I assume this is a parody of other visual novels, but the excellent translation and editing make it hard to tell this early.  If I survive the experience, I’ll be back with my impressions.

PigeoNation’s Hatoful Boyfriend is currently available on Windows and Mac.

Moacube’s Cinders Impressions and Review

In honor of it now being available on Steam, I revisited Moacube’s Cinders.

  • Basic Premise: Shape Cinderella’s character, attitude, and reactions to her upbringing and choose how she escapes. The many character trait and action choices that actually impact the story’s end make this visual novel stand out. I’ve played through it several times and still have not found all the paths.

  • Music: Most visual novels’ and sims’ soundtracks have me hunting for the mute button, but this one is gorgeous. You can download the soundtrack here.

  • Visuals: Gracjana Zielinska’s art has a detailed, ethereal quality without becoming prissy or cutesy.  It’s beautiful.  I’m so pleased she’s returning for Solstice.

  • Programming: I appreciate the ability to quickly skip through already viewed scenes with one button press.  All visual novels should implement this.

  • Writing:

    • *thunk*

    • *thunk*

    • *thunk*

    • That noise, dear friend, is the characters’ dialog and the insights into their behavior being delivered with all the subtlety of a frying pan to the back of the skull. The reader is never left to infer anything. Cinders’ inner monologue or other characters will spell it out. During the first long conversation between Cinders and Sophia, they tell their back-story and motivations to one another without the reservation and self-protection that the back-story would naturally have bred.

    • It drove me crazy until I remembered Dostoevsky’s The Brothers Karamazov. Yes, the two works don’t seem to have much in common but bear with me. Like Karazmov, Cinders uses characters to represent a consistent type of person rather than how you and I would interact on a day-to-day basis. Once you go with it, they both deliver a good story and observations on human nature.

    • Boom. A 2012 visual novel saved by Dostoevsky.

  • Writing: The banter between characters usually makes me smirk (Sophia and Gloria should have their own spin-off). The only exception is the romantic dialog. Excuse me for a moment, game, while I fetch some nachos to go with all this cheese. Fortunately, the game has many endings with no romance whatsoever.

  • Writing: The grammar, spelling, and word choice are nearly perfect. Kudos to the editor.
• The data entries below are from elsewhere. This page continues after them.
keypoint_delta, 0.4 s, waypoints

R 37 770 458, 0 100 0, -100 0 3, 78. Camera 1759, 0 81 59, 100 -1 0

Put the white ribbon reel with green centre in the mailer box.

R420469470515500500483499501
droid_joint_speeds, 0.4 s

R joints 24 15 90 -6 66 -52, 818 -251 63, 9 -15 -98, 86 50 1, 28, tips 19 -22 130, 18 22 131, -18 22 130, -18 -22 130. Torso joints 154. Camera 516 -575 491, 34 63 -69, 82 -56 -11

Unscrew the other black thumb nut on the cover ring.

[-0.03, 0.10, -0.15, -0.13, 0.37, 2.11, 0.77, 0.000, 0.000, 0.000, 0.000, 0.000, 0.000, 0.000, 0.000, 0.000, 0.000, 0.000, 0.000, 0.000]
  • Female Characters: The writers clearly spent more of their effort developing the women. Cinders, Carmosa, Gloria, Sophia, and Madame Ghede all have distinct personalities and goals. Sophia’s snark is always welcome: “The only things missing from this picture is holding hands and singing. And dancing. Possibly in circles. In the middle of a flowery meadow. I think I might throw up.” I want an ending in which she and Cinders escape together.

  • Male Characters: The men aren’t bad, but they lack the depth and care the women received. I won’t dwell on them (particularly since the developer has already addressed this), but here’s a brief run-down.

    • Tobias: A childhood friend who tends to deliver motivation speaker advice with the aforementioned frying pan; I want to like you, Toby, but you have to stop thwacking me over the head.

    • Perrault: A guard captain caught between duty and ethics, he is my favorite of the three.

    • Prince Basile: The least developed of the three, though the conversations between him and Perrault are good. He and Cinders discuss Levia Malich’s work in a scene ripped straight from Ever After, but other than that I enjoy their interactions.

Bottom Line: I recommend this to anyone (not just women) who wants a strong, competent protagonist and enjoys tinkering to discover different endings. If you happen to have a snarky sense of humor, even better.

Moacube’s Cinders is available on PC and Mac.